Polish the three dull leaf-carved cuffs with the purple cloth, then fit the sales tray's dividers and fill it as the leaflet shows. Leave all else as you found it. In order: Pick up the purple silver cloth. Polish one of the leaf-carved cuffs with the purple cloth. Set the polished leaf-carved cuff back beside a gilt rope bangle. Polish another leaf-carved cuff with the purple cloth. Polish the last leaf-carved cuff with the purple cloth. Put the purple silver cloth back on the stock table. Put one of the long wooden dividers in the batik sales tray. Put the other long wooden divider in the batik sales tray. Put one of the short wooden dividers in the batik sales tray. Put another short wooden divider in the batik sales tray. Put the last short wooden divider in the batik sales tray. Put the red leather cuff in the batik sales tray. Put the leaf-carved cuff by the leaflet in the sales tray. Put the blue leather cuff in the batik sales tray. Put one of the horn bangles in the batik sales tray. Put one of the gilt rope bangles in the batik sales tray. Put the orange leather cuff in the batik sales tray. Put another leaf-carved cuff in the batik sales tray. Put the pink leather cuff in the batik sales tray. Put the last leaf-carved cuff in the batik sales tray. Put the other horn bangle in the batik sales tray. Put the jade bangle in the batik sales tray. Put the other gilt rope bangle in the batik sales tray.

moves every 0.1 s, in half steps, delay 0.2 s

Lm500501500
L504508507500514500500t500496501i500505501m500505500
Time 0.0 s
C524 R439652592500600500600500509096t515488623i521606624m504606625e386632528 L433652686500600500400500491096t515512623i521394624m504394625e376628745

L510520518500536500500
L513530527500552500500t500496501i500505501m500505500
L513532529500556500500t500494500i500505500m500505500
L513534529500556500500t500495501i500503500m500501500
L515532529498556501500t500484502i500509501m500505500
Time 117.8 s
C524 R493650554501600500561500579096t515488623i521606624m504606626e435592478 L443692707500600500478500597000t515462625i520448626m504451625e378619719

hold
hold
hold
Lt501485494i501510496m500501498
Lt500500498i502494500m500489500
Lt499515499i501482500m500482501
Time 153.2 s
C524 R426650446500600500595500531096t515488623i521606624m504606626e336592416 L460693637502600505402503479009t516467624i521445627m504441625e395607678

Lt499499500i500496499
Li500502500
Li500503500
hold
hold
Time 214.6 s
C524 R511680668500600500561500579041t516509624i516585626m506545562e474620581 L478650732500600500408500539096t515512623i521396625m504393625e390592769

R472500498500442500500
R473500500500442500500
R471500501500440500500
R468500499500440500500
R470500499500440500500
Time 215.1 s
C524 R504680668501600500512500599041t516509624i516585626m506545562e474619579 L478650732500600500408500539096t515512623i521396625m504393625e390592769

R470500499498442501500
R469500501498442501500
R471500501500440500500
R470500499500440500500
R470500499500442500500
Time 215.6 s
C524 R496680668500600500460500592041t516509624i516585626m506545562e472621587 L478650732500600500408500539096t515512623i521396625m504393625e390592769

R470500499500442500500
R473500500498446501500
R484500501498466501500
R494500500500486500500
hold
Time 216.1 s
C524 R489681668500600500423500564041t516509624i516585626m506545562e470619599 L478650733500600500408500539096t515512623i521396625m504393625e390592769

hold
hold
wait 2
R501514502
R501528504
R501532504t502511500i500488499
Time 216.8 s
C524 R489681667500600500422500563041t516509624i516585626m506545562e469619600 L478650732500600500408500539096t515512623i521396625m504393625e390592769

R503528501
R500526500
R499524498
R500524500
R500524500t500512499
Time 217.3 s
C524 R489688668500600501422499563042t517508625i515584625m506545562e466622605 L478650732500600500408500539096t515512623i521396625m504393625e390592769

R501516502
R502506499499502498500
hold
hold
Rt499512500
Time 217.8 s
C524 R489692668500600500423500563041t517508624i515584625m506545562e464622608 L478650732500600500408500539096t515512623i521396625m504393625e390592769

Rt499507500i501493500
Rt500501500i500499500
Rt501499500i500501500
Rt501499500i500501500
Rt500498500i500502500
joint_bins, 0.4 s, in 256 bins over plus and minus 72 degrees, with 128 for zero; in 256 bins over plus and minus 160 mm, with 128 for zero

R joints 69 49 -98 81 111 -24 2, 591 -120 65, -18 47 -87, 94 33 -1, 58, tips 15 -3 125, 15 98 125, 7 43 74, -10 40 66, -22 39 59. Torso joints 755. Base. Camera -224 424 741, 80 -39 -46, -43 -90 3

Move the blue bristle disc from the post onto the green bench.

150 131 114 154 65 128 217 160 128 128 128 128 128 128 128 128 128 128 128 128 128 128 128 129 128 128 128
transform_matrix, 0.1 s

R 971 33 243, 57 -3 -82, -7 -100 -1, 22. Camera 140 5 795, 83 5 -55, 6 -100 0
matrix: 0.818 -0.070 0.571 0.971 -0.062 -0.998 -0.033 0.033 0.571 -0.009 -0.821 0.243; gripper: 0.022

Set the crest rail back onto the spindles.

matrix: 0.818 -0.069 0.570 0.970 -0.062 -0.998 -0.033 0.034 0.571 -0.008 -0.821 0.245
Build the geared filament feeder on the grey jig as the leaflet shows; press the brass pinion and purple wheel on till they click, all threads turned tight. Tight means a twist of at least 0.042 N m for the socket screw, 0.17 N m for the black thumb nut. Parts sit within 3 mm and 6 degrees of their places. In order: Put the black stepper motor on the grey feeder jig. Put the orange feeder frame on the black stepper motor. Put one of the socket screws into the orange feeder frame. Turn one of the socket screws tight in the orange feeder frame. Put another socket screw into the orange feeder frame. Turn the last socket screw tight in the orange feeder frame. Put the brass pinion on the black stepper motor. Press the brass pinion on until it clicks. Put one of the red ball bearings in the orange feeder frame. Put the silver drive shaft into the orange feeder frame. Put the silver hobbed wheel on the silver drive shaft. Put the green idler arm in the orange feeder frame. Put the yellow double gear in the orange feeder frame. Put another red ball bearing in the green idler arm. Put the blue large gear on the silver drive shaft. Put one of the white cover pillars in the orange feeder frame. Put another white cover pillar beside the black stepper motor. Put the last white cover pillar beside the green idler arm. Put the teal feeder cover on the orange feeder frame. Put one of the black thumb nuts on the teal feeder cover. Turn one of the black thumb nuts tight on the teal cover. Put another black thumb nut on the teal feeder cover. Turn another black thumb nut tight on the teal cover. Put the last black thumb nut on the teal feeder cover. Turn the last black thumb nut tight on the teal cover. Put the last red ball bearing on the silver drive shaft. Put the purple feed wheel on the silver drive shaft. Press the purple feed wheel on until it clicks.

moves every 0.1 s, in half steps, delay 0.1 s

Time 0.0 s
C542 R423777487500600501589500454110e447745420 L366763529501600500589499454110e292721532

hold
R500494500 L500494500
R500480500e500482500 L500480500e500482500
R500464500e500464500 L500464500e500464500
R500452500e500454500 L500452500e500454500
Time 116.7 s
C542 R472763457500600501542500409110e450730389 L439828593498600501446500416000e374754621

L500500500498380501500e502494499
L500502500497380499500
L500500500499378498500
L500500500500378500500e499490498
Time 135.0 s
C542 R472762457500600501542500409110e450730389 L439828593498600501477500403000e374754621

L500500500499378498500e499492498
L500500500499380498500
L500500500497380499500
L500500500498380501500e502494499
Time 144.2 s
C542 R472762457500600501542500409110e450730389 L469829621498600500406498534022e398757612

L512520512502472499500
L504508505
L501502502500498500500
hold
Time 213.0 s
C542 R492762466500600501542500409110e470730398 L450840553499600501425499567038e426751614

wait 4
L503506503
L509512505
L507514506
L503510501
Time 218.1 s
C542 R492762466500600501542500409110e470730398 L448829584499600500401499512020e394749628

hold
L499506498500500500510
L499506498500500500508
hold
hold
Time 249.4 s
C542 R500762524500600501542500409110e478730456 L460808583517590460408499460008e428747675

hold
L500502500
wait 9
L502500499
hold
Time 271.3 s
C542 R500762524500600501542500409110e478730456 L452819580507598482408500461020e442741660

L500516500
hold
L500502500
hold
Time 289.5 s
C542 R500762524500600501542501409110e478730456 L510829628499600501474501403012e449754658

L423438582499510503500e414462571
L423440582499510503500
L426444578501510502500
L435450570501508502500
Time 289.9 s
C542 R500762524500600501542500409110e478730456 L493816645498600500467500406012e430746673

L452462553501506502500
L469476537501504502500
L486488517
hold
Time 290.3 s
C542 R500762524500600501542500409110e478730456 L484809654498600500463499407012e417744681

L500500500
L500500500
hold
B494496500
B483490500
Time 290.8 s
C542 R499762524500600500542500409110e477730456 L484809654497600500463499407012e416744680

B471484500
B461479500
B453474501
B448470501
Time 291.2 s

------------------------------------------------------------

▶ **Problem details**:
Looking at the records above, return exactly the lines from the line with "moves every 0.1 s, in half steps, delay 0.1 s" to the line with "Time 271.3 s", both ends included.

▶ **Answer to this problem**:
moves every 0.1 s, in half steps, delay 0.1 s

Time 0.0 s
C542 R423777487500600501589500454110e447745420 L366763529501600500589499454110e292721532

hold
R500494500 L500494500
R500480500e500482500 L500480500e500482500
R500464500e500464500 L500464500e500464500
R500452500e500454500 L500452500e500454500
Time 116.7 s
C542 R472763457500600501542500409110e450730389 L439828593498600501446500416000e374754621

L500500500498380501500e502494499
L500502500497380499500
L500500500499378498500
L500500500500378500500e499490498
Time 135.0 s
C542 R472762457500600501542500409110e450730389 L439828593498600501477500403000e374754621

L500500500499378498500e499492498
L500500500499380498500
L500500500497380499500
L500500500498380501500e502494499
Time 144.2 s
C542 R472762457500600501542500409110e450730389 L469829621498600500406498534022e398757612

L512520512502472499500
L504508505
L501502502500498500500
hold
Time 213.0 s
C542 R492762466500600501542500409110e470730398 L450840553499600501425499567038e426751614

wait 4
L503506503
L509512505
L507514506
L503510501
Time 218.1 s
C542 R492762466500600501542500409110e470730398 L448829584499600500401499512020e394749628

hold
L499506498500500500510
L499506498500500500508
hold
hold
Time 249.4 s
C542 R500762524500600501542500409110e478730456 L460808583517590460408499460008e428747675

hold
L500502500
wait 9
L502500499
hold
Time 271.3 s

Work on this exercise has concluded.